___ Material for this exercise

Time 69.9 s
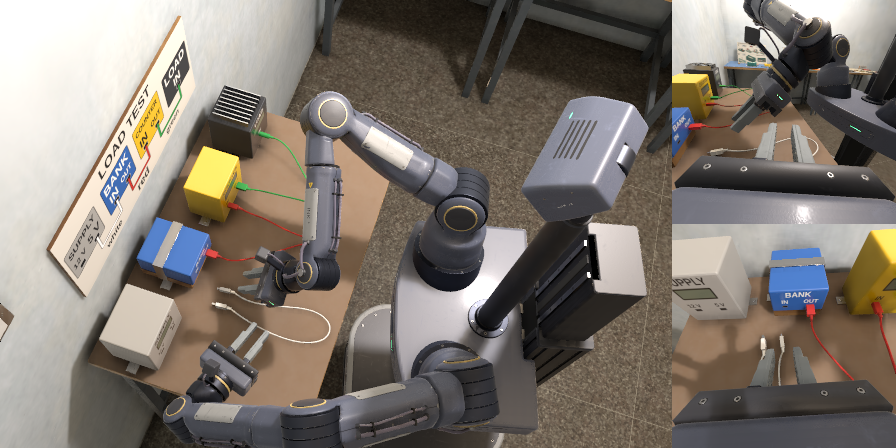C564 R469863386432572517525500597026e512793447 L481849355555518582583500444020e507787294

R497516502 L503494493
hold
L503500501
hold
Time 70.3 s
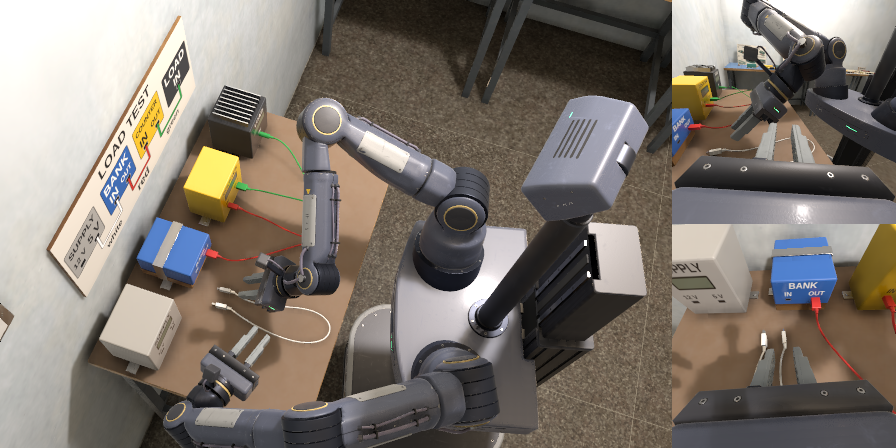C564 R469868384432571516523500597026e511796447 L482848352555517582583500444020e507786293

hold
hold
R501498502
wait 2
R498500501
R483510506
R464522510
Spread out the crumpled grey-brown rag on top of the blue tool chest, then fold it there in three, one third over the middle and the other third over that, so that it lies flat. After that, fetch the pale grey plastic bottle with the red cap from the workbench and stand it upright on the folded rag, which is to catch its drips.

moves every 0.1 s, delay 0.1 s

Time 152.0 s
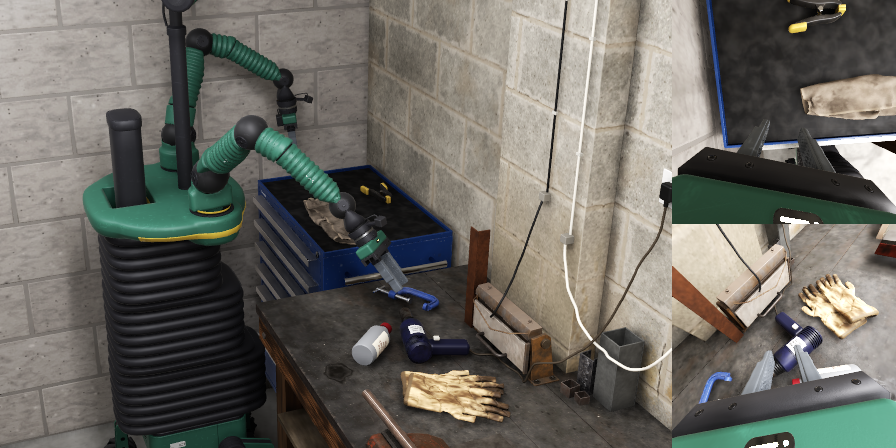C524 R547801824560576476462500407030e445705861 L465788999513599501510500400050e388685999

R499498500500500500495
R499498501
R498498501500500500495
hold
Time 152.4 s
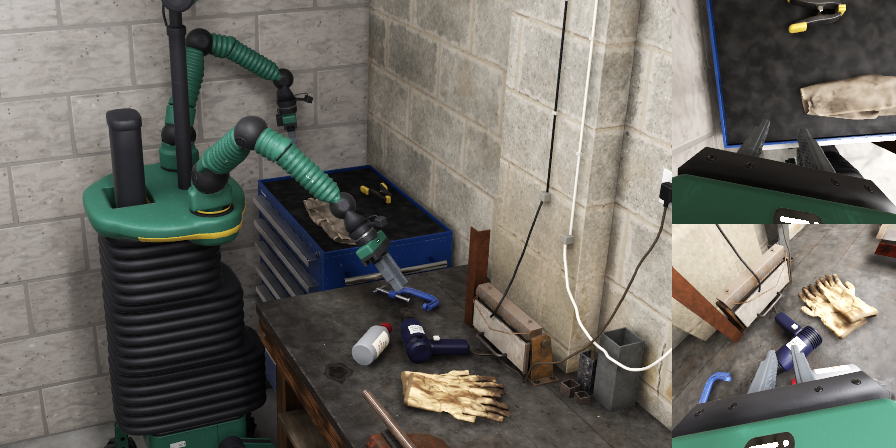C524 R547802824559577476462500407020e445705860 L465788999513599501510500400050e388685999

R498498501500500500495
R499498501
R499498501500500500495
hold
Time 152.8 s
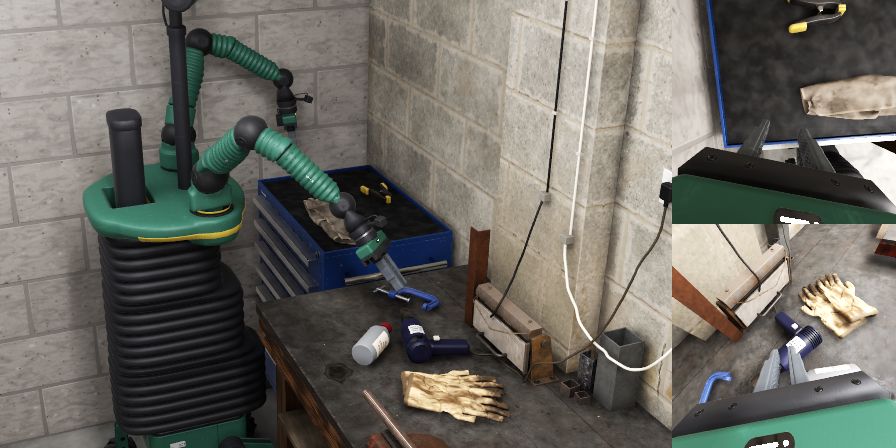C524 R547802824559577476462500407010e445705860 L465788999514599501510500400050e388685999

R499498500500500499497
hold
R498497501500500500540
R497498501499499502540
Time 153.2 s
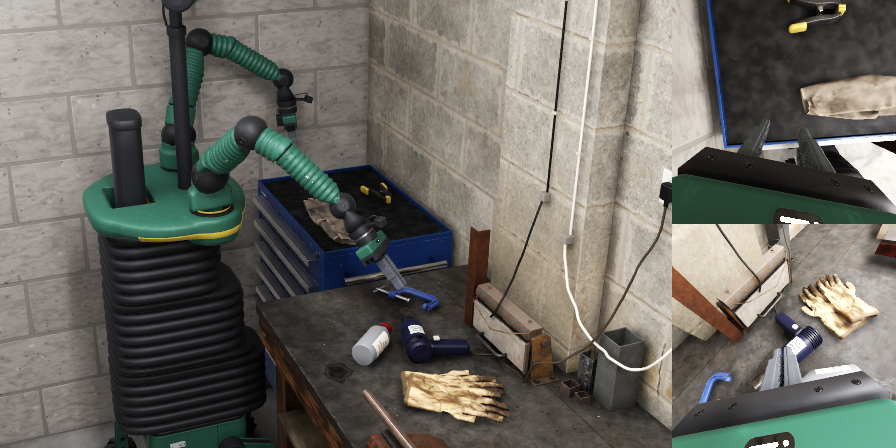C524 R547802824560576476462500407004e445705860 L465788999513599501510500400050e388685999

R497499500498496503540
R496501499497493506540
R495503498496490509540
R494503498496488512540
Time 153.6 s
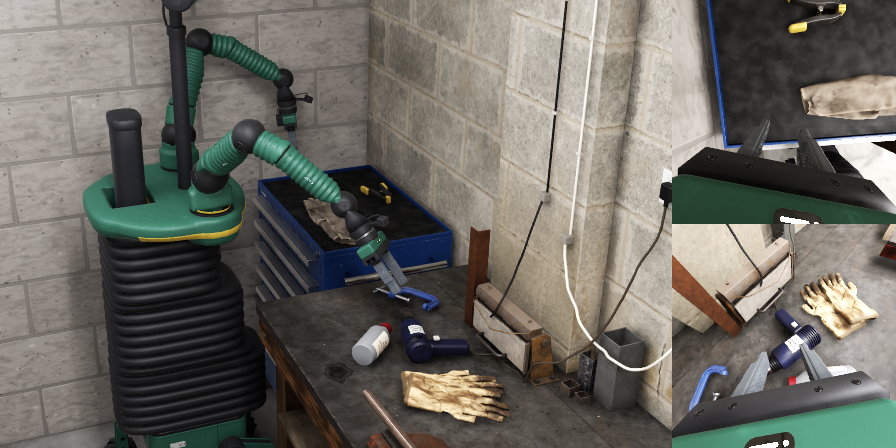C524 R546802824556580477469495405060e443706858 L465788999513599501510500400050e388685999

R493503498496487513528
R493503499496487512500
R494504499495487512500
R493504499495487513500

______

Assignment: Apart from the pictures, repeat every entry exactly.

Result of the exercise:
Time 69.9 s
C564 R469863386432572517525500597026e512793447 L481849355555518582583500444020e507787294

R497516502 L503494493
hold
L503500501
hold
Time 70.3 s
C564 R469868384432571516523500597026e511796447 L482848352555517582583500444020e507786293

hold
hold
R501498502
wait 2
R498500501
R483510506
R464522510
Spread out the crumpled grey-brown rag on top of the blue tool chest, then fold it there in three, one third over the middle and the other third over that, so that it lies flat. After that, fetch the pale grey plastic bottle with the red cap from the workbench and stand it upright on the folded rag, which is to catch its drips.

moves every 0.1 s, delay 0.1 s

Time 152.0 s
C524 R547801824560576476462500407030e445705861 L465788999513599501510500400050e388685999

R499498500500500500495
R499498501
R498498501500500500495
hold
Time 152.4 s
C524 R547802824559577476462500407020e445705860 L465788999513599501510500400050e388685999

R498498501500500500495
R499498501
R499498501500500500495
hold
Time 152.8 s
C524 R547802824559577476462500407010e445705860 L465788999514599501510500400050e388685999

R499498500500500499497
hold
R498497501500500500540
R497498501499499502540
Time 153.2 s
C524 R547802824560576476462500407004e445705860 L465788999513599501510500400050e388685999

R497499500498496503540
R496501499497493506540
R495503498496490509540
R494503498496488512540
Time 153.6 s
C524 R546802824556580477469495405060e443706858 L465788999513599501510500400050e388685999

R493503498496487513528
R493503499496487512500
R494504499495487512500
R493504499495487513500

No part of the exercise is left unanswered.